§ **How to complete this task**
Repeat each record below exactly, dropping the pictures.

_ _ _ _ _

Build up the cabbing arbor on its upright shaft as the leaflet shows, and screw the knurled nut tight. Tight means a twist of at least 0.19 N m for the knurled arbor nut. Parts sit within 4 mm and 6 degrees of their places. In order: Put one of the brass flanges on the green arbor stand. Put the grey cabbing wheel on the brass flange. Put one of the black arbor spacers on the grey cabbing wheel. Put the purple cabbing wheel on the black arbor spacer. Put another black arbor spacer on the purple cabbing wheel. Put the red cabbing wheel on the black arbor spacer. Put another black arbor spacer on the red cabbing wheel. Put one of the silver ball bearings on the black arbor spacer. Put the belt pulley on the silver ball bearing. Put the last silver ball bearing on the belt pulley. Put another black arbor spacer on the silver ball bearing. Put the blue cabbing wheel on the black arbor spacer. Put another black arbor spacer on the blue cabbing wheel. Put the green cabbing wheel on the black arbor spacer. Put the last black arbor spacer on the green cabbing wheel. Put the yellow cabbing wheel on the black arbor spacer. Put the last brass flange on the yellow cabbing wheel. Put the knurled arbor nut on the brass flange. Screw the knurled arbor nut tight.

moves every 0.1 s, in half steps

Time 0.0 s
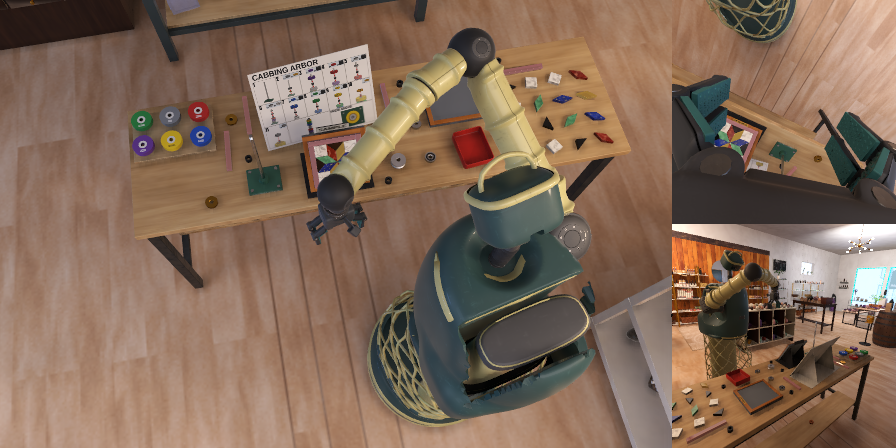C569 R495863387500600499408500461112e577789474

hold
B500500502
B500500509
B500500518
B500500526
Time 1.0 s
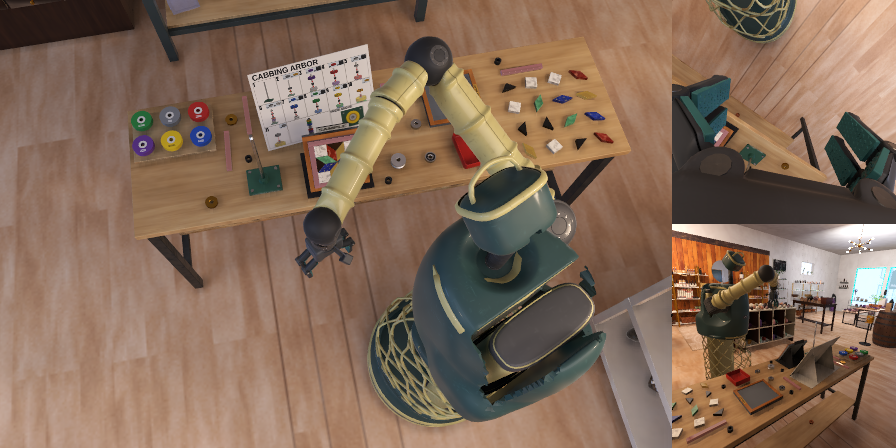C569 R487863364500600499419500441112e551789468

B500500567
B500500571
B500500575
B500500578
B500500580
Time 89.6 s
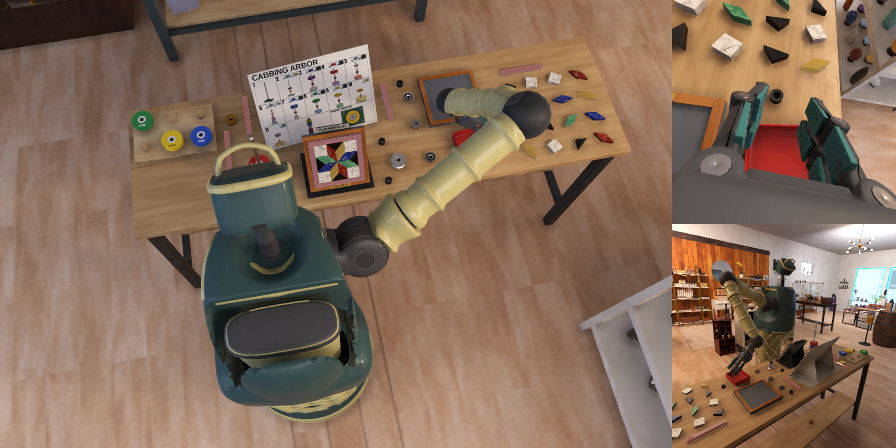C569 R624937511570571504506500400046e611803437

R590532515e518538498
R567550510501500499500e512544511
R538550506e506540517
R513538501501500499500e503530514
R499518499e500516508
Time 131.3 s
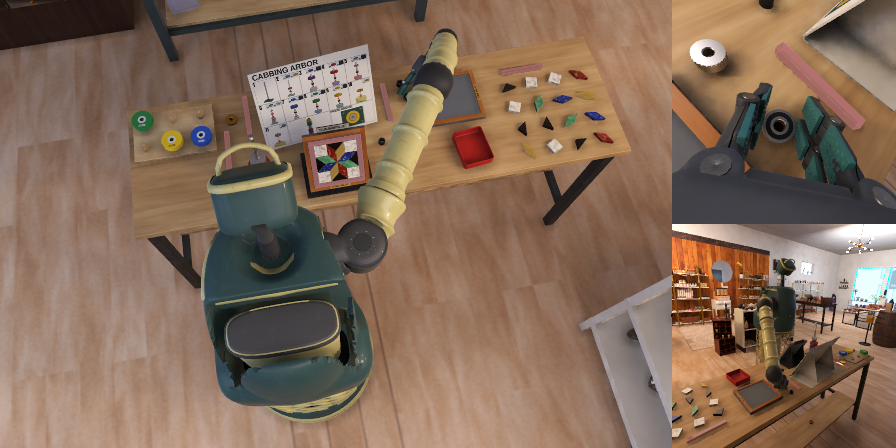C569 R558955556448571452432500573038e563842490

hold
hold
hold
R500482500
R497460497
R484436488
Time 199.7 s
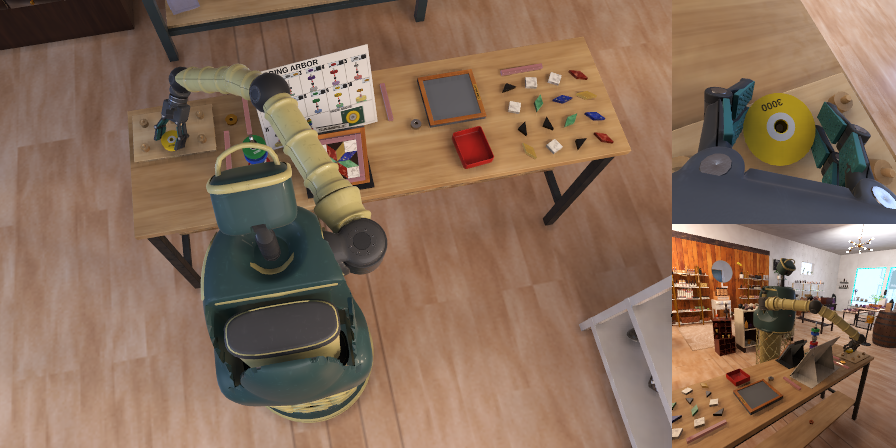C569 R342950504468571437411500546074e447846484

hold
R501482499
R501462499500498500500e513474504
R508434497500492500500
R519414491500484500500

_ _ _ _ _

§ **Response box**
Build up the cabbing arbor on its upright shaft as the leaflet shows, and screw the knurled nut tight. Tight means a twist of at least 0.19 N m for the knurled arbor nut. Parts sit within 4 mm and 6 degrees of their places. In order: Put one of the brass flanges on the green arbor stand. Put the grey cabbing wheel on the brass flange. Put one of the black arbor spacers on the grey cabbing wheel. Put the purple cabbing wheel on the black arbor spacer. Put another black arbor spacer on the purple cabbing wheel. Put the red cabbing wheel on the black arbor spacer. Put another black arbor spacer on the red cabbing wheel. Put one of the silver ball bearings on the black arbor spacer. Put the belt pulley on the silver ball bearing. Put the last silver ball bearing on the belt pulley. Put another black arbor spacer on the silver ball bearing. Put the blue cabbing wheel on the black arbor spacer. Put another black arbor spacer on the blue cabbing wheel. Put the green cabbing wheel on the black arbor spacer. Put the last black arbor spacer on the green cabbing wheel. Put the yellow cabbing wheel on the black arbor spacer. Put the last brass flange on the yellow cabbing wheel. Put the knurled arbor nut on the brass flange. Screw the knurled arbor nut tight.

moves every 0.1 s, in half steps

Time 0.0 s
C569 R495863387500600499408500461112e577789474

hold
B500500502
B500500509
B500500518
B500500526
Time 1.0 s
C569 R487863364500600499419500441112e551789468

B500500567
B500500571
B500500575
B500500578
B500500580
Time 89.6 s
C569 R624937511570571504506500400046e611803437

R590532515e518538498
R567550510501500499500e512544511
R538550506e506540517
R513538501501500499500e503530514
R499518499e500516508
Time 131.3 s
C569 R558955556448571452432500573038e563842490

hold
hold
hold
R500482500
R497460497
R484436488
Time 199.7 s
C569 R342950504468571437411500546074e447846484

hold
R501482499
R501462499500498500500e513474504
R508434497500492500500
R519414491500484500500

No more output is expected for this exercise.